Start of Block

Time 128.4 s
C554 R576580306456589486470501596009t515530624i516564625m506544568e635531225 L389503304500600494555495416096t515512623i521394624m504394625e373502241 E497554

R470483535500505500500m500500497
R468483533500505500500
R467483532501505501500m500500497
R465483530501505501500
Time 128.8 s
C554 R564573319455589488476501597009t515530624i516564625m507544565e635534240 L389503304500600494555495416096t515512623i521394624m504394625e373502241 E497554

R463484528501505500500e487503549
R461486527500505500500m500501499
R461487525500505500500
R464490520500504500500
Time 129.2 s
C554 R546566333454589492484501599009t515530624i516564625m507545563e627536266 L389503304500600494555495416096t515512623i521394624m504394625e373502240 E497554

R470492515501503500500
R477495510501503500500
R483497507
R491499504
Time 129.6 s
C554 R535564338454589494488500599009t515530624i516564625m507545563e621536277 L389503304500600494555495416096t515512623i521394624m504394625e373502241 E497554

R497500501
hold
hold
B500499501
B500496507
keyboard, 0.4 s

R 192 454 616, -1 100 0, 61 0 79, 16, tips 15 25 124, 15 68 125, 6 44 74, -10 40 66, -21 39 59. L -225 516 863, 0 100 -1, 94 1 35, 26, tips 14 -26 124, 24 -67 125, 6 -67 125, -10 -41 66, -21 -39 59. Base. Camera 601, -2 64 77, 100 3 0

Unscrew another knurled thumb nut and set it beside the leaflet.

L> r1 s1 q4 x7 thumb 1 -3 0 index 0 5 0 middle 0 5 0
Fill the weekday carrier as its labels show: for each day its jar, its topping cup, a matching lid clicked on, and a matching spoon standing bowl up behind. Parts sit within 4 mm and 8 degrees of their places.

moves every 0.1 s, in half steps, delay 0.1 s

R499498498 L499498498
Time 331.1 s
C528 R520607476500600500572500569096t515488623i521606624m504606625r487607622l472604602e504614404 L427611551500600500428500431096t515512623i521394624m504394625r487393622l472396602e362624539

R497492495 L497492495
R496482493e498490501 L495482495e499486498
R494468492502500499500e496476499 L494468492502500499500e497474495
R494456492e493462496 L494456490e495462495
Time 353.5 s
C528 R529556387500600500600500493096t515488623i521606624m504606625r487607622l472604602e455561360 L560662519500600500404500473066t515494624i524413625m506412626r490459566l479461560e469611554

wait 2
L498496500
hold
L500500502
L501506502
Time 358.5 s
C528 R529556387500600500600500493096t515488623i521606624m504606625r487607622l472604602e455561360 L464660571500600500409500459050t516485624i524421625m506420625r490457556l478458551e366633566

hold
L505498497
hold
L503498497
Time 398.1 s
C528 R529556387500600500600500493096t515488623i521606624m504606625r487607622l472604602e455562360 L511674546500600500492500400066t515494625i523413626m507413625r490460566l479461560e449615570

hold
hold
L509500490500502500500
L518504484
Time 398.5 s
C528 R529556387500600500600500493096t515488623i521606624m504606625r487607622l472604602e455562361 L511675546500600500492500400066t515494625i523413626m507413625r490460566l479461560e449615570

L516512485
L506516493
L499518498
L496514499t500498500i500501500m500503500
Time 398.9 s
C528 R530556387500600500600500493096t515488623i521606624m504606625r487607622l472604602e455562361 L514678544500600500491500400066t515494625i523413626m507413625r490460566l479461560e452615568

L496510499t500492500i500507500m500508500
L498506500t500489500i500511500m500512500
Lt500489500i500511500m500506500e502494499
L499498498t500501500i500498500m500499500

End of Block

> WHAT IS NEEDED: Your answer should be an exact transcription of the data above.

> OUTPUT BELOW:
Time 128.4 s
C554 R576580306456589486470501596009t515530624i516564625m506544568e635531225 L389503304500600494555495416096t515512623i521394624m504394625e373502241 E497554

R470483535500505500500m500500497
R468483533500505500500
R467483532501505501500m500500497
R465483530501505501500
Time 128.8 s
C554 R564573319455589488476501597009t515530624i516564625m507544565e635534240 L389503304500600494555495416096t515512623i521394624m504394625e373502241 E497554

R463484528501505500500e487503549
R461486527500505500500m500501499
R461487525500505500500
R464490520500504500500
Time 129.2 s
C554 R546566333454589492484501599009t515530624i516564625m507545563e627536266 L389503304500600494555495416096t515512623i521394624m504394625e373502240 E497554

R470492515501503500500
R477495510501503500500
R483497507
R491499504
Time 129.6 s
C554 R535564338454589494488500599009t515530624i516564625m507545563e621536277 L389503304500600494555495416096t515512623i521394624m504394625e373502241 E497554

R497500501
hold
hold
B500499501
B500496507
keyboard, 0.4 s

R 192 454 616, -1 100 0, 61 0 79, 16, tips 15 25 124, 15 68 125, 6 44 74, -10 40 66, -21 39 59. L -225 516 863, 0 100 -1, 94 1 35, 26, tips 14 -26 124, 24 -67 125, 6 -67 125, -10 -41 66, -21 -39 59. Base. Camera 601, -2 64 77, 100 3 0

Unscrew another knurled thumb nut and set it beside the leaflet.

L> r1 s1 q4 x7 thumb 1 -3 0 index 0 5 0 middle 0 5 0
Fill the weekday carrier as its labels show: for each day its jar, its topping cup, a matching lid clicked on, and a matching spoon standing bowl up behind. Parts sit within 4 mm and 8 degrees of their places.

moves every 0.1 s, in half steps, delay 0.1 s

R499498498 L499498498
Time 331.1 s
C528 R520607476500600500572500569096t515488623i521606624m504606625r487607622l472604602e504614404 L427611551500600500428500431096t515512623i521394624m504394625r487393622l472396602e362624539

R497492495 L497492495
R496482493e498490501 L495482495e499486498
R494468492502500499500e496476499 L494468492502500499500e497474495
R494456492e493462496 L494456490e495462495
Time 353.5 s
C528 R529556387500600500600500493096t515488623i521606624m504606625r487607622l472604602e455561360 L560662519500600500404500473066t515494624i524413625m506412626r490459566l479461560e469611554

wait 2
L498496500
hold
L500500502
L501506502
Time 358.5 s
C528 R529556387500600500600500493096t515488623i521606624m504606625r487607622l472604602e455561360 L464660571500600500409500459050t516485624i524421625m506420625r490457556l478458551e366633566

hold
L505498497
hold
L503498497
Time 398.1 s
C528 R529556387500600500600500493096t515488623i521606624m504606625r487607622l472604602e455562360 L511674546500600500492500400066t515494625i523413626m507413625r490460566l479461560e449615570

hold
hold
L509500490500502500500
L518504484
Time 398.5 s
C528 R529556387500600500600500493096t515488623i521606624m504606625r487607622l472604602e455562361 L511675546500600500492500400066t515494625i523413626m507413625r490460566l479461560e449615570

L516512485
L506516493
L499518498
L496514499t500498500i500501500m500503500
Time 398.9 s
C528 R530556387500600500600500493096t515488623i521606624m504606625r487607622l472604602e455562361 L514678544500600500491500400066t515494625i523413626m507413625r490460566l479461560e452615568

L496510499t500492500i500507500m500508500
L498506500t500489500i500511500m500512500
Lt500489500i500511500m500506500e502494499
L499498498t500501500i500498500m500499500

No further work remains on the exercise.